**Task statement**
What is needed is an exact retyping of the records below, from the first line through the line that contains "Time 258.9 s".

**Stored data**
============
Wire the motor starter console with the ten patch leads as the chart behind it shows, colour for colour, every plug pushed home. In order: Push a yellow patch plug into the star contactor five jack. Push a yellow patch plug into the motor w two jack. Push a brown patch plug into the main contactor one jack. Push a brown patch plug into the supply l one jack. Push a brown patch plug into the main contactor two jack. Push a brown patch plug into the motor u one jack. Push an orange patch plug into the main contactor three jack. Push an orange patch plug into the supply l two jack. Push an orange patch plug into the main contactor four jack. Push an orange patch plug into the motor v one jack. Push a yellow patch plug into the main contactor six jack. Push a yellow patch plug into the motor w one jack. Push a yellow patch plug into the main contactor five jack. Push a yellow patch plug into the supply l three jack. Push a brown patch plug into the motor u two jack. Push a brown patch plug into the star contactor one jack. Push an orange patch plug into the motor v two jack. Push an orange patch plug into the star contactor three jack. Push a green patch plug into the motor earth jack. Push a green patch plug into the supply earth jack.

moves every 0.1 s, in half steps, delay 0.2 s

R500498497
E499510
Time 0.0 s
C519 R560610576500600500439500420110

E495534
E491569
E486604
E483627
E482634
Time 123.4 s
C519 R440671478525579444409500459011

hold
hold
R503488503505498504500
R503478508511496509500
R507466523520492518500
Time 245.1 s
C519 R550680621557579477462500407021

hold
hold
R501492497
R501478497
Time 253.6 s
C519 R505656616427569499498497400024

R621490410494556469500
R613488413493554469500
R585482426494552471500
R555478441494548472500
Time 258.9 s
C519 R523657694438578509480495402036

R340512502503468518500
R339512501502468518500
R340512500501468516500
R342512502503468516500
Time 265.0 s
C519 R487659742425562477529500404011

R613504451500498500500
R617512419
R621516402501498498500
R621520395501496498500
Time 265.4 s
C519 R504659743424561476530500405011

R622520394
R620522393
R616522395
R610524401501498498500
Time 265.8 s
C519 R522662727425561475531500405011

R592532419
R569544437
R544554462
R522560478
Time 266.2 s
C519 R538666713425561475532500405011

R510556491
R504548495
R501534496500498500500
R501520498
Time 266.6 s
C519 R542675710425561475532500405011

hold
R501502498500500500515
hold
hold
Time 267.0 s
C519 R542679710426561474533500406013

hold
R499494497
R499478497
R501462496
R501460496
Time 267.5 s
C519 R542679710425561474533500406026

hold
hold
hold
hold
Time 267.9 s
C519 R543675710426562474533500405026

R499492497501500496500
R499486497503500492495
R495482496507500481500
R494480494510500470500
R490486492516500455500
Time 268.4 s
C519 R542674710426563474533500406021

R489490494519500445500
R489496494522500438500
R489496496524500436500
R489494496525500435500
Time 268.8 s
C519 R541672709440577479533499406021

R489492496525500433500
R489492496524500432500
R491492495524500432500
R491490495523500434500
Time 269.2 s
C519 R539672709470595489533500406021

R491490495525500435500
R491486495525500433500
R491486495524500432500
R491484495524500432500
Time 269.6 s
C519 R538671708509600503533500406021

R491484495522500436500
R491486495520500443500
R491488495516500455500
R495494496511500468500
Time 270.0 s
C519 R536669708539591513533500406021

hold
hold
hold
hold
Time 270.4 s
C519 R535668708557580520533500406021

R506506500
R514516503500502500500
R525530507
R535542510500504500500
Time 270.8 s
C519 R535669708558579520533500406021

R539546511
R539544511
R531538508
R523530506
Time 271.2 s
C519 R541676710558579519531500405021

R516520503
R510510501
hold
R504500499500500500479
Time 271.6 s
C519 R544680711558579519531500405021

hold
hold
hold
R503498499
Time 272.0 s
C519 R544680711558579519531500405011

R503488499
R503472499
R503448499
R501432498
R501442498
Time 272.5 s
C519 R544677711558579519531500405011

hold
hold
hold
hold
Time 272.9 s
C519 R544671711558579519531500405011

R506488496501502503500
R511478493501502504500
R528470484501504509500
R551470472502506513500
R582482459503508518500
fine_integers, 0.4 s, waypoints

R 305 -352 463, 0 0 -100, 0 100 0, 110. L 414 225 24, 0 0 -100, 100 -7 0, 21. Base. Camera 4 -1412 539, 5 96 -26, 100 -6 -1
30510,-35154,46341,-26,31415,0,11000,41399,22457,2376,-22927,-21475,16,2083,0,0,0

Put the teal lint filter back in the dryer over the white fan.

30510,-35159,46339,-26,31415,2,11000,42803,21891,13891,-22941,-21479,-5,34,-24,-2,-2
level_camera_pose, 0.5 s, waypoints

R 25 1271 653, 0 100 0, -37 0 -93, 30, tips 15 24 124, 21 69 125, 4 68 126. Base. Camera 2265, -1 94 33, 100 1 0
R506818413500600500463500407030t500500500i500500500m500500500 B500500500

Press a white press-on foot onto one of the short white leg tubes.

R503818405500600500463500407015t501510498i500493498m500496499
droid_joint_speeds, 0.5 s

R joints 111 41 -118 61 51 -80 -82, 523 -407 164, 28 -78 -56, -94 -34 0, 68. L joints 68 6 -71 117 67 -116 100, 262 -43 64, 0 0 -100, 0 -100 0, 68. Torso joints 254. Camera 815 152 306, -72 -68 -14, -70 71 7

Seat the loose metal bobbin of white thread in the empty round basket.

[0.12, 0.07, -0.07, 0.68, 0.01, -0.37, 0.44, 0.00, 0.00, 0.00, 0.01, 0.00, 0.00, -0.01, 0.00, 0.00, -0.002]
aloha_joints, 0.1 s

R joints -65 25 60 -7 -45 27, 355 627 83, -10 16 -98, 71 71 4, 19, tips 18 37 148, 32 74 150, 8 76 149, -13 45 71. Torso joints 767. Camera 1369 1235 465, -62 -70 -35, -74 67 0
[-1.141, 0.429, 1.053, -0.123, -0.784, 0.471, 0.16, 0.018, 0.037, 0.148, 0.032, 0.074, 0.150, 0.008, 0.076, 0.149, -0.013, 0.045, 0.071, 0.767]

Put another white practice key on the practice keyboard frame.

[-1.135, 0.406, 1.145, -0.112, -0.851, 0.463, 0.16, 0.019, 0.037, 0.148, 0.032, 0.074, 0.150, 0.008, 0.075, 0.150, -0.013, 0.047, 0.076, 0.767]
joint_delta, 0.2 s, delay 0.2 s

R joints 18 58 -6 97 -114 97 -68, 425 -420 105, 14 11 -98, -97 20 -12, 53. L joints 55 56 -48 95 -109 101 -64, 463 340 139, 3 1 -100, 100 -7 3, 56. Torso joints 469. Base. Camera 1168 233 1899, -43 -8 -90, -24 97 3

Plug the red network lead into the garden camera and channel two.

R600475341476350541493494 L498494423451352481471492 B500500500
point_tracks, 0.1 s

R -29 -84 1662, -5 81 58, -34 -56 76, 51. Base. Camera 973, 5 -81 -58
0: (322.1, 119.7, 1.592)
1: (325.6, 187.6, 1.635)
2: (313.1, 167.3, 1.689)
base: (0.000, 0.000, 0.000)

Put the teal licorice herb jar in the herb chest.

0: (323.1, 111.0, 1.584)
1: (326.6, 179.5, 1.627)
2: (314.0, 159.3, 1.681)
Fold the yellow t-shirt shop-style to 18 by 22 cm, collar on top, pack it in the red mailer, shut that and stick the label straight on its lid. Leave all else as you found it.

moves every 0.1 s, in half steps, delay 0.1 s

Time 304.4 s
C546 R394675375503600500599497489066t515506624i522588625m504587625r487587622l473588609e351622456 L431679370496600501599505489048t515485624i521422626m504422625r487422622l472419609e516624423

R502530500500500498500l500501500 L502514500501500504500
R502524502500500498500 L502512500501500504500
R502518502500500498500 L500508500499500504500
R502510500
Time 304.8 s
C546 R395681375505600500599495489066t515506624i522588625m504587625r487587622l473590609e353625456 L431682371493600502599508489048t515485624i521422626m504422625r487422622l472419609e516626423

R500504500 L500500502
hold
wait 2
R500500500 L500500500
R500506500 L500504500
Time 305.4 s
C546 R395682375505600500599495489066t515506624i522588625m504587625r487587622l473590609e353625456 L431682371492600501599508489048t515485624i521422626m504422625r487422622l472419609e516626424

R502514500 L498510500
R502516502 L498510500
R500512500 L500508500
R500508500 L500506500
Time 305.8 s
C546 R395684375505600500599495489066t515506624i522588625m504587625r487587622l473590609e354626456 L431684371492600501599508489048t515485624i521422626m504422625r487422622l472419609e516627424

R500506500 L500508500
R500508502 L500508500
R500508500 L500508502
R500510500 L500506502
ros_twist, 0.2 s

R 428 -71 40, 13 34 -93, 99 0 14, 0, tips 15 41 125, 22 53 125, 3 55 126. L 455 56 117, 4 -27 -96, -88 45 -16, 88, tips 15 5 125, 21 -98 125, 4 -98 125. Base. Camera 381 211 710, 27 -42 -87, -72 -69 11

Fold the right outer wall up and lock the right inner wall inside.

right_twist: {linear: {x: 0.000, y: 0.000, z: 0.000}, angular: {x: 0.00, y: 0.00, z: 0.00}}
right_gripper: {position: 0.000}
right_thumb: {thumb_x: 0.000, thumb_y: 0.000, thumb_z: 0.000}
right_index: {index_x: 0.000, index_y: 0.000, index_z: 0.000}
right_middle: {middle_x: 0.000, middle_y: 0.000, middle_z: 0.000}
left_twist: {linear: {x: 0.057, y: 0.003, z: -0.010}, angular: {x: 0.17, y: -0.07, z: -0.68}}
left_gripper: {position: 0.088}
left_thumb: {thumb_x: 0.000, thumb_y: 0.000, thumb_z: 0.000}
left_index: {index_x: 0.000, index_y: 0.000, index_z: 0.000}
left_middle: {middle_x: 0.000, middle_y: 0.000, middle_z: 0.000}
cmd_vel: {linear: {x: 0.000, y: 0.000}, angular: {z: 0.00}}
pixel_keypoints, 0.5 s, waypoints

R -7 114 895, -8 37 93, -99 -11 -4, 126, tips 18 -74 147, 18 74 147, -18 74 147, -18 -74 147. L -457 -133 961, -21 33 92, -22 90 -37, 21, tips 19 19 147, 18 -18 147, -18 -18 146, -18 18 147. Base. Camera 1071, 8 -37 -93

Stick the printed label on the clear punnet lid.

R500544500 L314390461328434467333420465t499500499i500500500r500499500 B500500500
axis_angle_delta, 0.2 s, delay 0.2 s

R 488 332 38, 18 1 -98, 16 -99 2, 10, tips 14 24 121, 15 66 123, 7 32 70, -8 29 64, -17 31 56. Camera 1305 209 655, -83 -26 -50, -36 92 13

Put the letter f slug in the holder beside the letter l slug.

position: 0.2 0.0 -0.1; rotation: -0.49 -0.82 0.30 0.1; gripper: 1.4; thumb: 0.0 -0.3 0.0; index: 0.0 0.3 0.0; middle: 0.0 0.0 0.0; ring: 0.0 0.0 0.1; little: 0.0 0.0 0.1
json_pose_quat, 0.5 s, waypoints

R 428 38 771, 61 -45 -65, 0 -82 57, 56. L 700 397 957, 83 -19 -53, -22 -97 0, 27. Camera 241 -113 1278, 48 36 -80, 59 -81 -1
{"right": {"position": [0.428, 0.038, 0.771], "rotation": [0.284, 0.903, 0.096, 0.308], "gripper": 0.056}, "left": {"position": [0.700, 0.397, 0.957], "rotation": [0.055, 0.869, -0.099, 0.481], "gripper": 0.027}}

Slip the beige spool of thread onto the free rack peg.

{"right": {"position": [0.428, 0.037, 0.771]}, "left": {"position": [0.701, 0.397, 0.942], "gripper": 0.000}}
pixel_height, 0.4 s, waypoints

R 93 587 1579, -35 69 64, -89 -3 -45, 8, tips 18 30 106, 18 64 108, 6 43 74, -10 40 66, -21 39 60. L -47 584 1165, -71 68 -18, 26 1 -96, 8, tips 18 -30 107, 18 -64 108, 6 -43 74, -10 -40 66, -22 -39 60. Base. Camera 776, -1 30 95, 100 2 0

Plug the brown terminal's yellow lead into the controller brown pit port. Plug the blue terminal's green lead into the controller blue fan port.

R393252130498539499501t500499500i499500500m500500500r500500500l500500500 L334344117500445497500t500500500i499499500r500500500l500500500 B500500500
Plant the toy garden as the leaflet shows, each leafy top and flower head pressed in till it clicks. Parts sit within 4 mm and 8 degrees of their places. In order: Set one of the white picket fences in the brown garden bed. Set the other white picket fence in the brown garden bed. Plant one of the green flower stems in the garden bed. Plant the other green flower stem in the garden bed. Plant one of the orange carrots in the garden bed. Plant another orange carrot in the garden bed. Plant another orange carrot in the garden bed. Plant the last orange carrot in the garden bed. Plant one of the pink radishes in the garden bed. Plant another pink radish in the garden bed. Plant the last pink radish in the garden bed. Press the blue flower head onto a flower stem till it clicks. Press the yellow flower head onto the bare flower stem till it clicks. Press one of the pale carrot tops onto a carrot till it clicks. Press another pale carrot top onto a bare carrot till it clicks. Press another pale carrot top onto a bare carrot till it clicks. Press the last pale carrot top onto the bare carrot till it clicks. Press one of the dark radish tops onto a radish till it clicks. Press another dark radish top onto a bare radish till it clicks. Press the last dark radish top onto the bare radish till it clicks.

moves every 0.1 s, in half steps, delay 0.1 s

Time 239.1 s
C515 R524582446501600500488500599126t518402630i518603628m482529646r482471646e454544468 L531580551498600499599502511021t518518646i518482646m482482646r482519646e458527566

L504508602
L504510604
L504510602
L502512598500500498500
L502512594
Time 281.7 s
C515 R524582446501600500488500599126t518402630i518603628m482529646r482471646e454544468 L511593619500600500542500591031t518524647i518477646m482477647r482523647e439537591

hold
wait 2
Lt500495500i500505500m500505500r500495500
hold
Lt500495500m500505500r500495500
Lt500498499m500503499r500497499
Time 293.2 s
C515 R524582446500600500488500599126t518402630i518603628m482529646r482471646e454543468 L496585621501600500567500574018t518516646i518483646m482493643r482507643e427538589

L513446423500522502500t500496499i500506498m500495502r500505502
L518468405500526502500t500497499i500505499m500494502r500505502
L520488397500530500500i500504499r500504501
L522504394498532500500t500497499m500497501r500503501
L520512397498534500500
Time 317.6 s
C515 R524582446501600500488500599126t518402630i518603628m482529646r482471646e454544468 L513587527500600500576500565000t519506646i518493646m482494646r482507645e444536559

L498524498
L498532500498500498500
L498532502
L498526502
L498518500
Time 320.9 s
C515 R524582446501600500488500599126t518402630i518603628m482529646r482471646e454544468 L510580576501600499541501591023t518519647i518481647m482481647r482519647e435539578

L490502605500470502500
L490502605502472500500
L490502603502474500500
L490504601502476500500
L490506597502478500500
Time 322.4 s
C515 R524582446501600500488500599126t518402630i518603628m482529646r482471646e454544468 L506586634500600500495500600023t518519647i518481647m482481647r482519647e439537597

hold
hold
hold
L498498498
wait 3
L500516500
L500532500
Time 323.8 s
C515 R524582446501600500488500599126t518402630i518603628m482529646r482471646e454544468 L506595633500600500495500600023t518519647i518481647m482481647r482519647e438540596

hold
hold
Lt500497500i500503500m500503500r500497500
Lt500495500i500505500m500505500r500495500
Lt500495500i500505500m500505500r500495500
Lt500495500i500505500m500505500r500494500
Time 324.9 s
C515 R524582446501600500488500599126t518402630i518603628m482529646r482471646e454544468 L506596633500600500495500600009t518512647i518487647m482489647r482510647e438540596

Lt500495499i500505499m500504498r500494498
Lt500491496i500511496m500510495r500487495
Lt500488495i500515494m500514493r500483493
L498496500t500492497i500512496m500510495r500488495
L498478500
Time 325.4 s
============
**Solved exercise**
Wire the motor starter console with the ten patch leads as the chart behind it shows, colour for colour, every plug pushed home. In order: Push a yellow patch plug into the star contactor five jack. Push a yellow patch plug into the motor w two jack. Push a brown patch plug into the main contactor one jack. Push a brown patch plug into the supply l one jack. Push a brown patch plug into the main contactor two jack. Push a brown patch plug into the motor u one jack. Push an orange patch plug into the main contactor three jack. Push an orange patch plug into the supply l two jack. Push an orange patch plug into the main contactor four jack. Push an orange patch plug into the motor v one jack. Push a yellow patch plug into the main contactor six jack. Push a yellow patch plug into the motor w one jack. Push a yellow patch plug into the main contactor five jack. Push a yellow patch plug into the supply l three jack. Push a brown patch plug into the motor u two jack. Push a brown patch plug into the star contactor one jack. Push an orange patch plug into the motor v two jack. Push an orange patch plug into the star contactor three jack. Push a green patch plug into the motor earth jack. Push a green patch plug into the supply earth jack.

moves every 0.1 s, in half steps, delay 0.2 s

R500498497
E499510
Time 0.0 s
C519 R560610576500600500439500420110

E495534
E491569
E486604
E483627
E482634
Time 123.4 s
C519 R440671478525579444409500459011

hold
hold
R503488503505498504500
R503478508511496509500
R507466523520492518500
Time 245.1 s
C519 R550680621557579477462500407021

hold
hold
R501492497
R501478497
Time 253.6 s
C519 R505656616427569499498497400024

R621490410494556469500
R613488413493554469500
R585482426494552471500
R555478441494548472500
Time 258.9 s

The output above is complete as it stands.